Em seguida, clique no dropdown das importações e selecione volumes de importação. Sob importação, dê o caminho para o mapa RELION-3, altere a taxa de amostragem do tamanho do pixel para 1.045 angstroms por pixel e execute. Para realizar um alinhamento global, selecione o menu suspenso de refinar no painel protocolos e clique em xmipp3-highres.
Insira as partículas e volumes importados das etapas anteriores como imagens em tamanho real e volumes iniciais, respectivamente, e defina o grupo de simetria para icosaedral. Em seguida, na guia de alinhamento de imagem sob atribuição angular, escolha global, defina a resolução de destino máxima para três angstroms e execute o trabalho. Para realizar um alinhamento local, selecione xmipp3-highres global, mude continue da corrida anterior para sim e selecione o trabalho anterior.
Em seguida, na guia de atribuição angular, altere o alinhamento da imagem para local e defina a resolução máxima de destino para 2,1 angstroms. Após o término, na janela de resultados xmipp3-highres, clique em gráficos de resolução de exibição para ver como o FSC mudou após o refinamento e clique no histograma do plot com alterações angulares para ver se as atribuições de ângulo de Euler mudaram. Inspecione o volume na Quimera UCSF.

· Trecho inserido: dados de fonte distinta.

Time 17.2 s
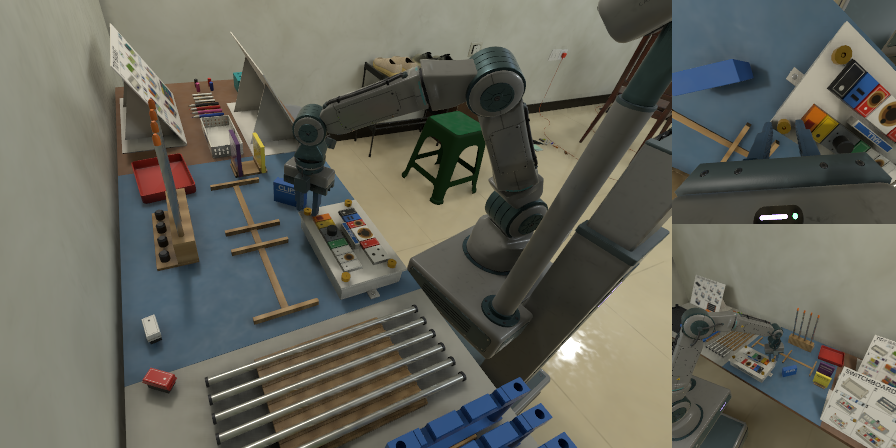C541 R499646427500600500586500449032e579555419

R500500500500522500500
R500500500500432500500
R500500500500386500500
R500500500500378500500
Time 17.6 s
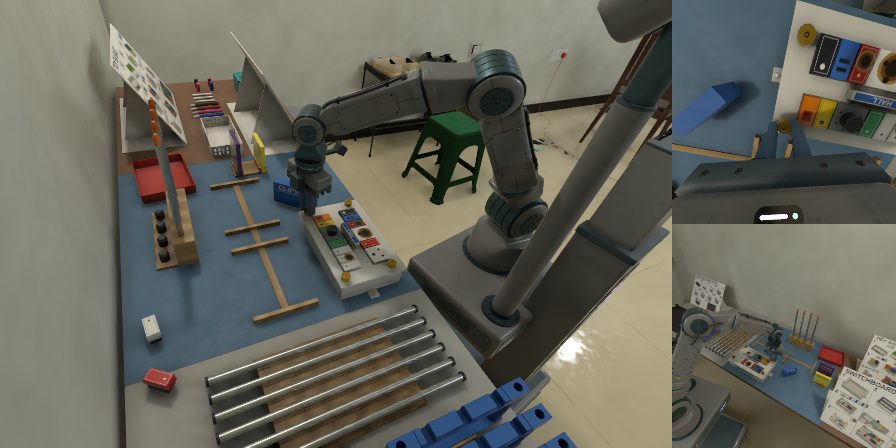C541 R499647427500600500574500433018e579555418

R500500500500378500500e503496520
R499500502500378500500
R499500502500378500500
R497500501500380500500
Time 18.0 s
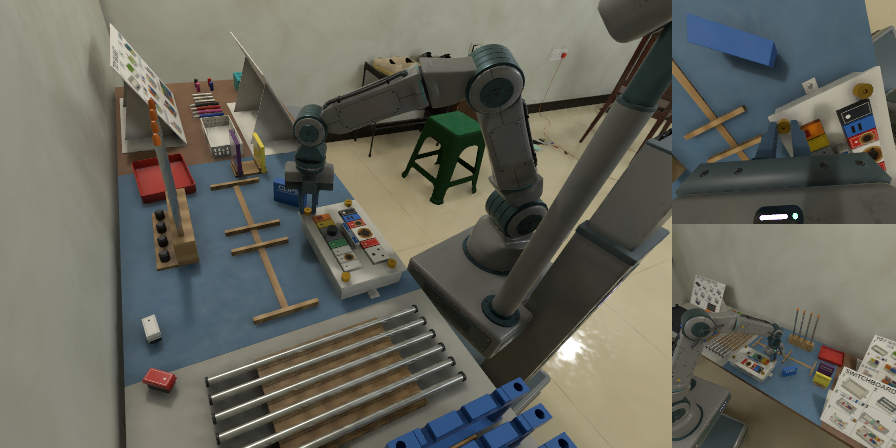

Amplie e procure recursos de alta resolução. Micrografos com bom ajuste ctf e baixo astigmatismo foram selecionados para posterior processamento, enquanto aqueles com alta astigmatismo e desistência foram descartados. Foram selecionadas médias de classe 2D contendo classes bem definidas, e aquelas com baixa resolução, ruído e partículas parciais foram rejeitadas.
Regiões do mapa de microscopia crio-elétron equipado com coordenadas atômicas de um vírus associado ao adeno são mostradas aqui. As densidades em bem definidas permitem a montagem de cadeias laterais de aminoácidos individuais, moléculas de água e íons de magnésio. As curvas FSC calculadas usando o CryoSPARC v3, RELION-3 e Scipion indicam uma resolução crescente em todo o fluxo de trabalho, as estimativas de resolução em quatro fatias diferentes através das estruturas e histogramas de resolução demonstram a melhoria incremental na resolução local entre os mapas ao longo do fluxo de trabalho.
A combinação de algoritmos de processamento crio-EM de CryoSPARC, RELION-3, Scipion e Phoenix resultou em um aumento de resolução das estruturas de vírus associadas ao adeno de 2,9 para 2,3 angstroms em todo o pipeline de processamento. É importante lembrar que os parâmetros especificados em cada etapa são amostrais e dependentes de microscópio. Além disso, a capacidade de alcançar alta resolução depende muito da qualidade da amostra e dos dados brutos.
Neste vídeo, apresentamos o robusto fluxo de trabalho de SP para processamento de dados crio-EM em várias plataformas de software. Usando essa abordagem, pode-se implementar algoritmos para vários programas para refinar e validar estruturas criogenas. Este fluxo de trabalho pode ser aplicado aos cálculos estruturais de uma grande variedade de conjuntos macromoleculares.